Volume 120, Issue 9, Supplement 1 , Pages S1-S2, September 2007
Introduction
Article Outline
The rates of obesity and type 2 diabetes mellitus in the United States are approaching epidemic proportions. Currently, the majority of US adults (>56%) are overweight, and, according to a Centers for Disease Control and Prevention (CDC) surveillance study, in 2000 the prevalence of obesity (body mass index [BMI] ≥30) was 19.8%, and the prevalence of diabetes was 7.3%.1 These statistics, which are based on self-reported information, probably underestimate the true prevalence.
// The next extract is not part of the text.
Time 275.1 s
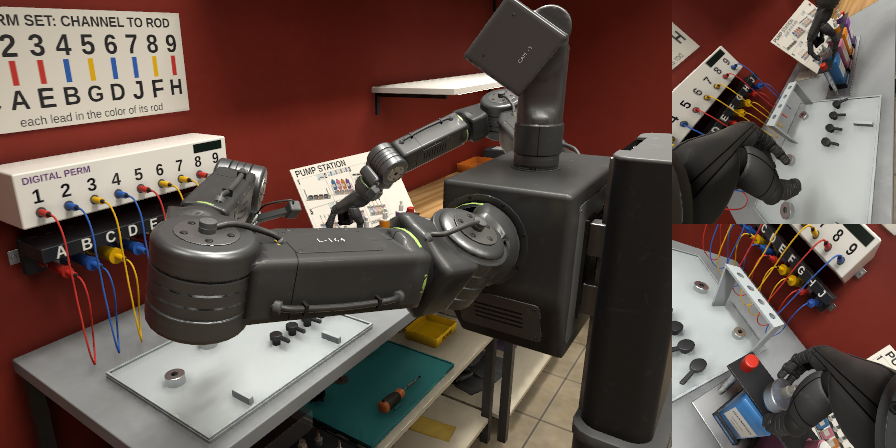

A community-based sample of middle-aged adults reported that the incidence of diabetes doubled over the past 30 years.2 According to the Third National Health and Nutrition Examination Survey (NHANES III) 86% of patients aged >50 years with type 2 diabetes also have the metabolic syndrome, which is a clustering of atherogenic risk factors including dyslipidemia, elevated blood pressure, elevated blood glucose, a prothrombotic state, and a proinflammatory state, and is a precursor to cardiovascular disease (CVD).3, 4 Despite widely disseminated management guidelines,5, 6, 7, 8 the obesity and diabetes epidemics continue unabated and if the current trends continue, obesity and its associated complications (metabolic syndrome, type 2 diabetes, coronary heart disease [CHD], cancer, and other diseases)3, 9, 10, 11 threaten to undermine gains in life expectancy in this century.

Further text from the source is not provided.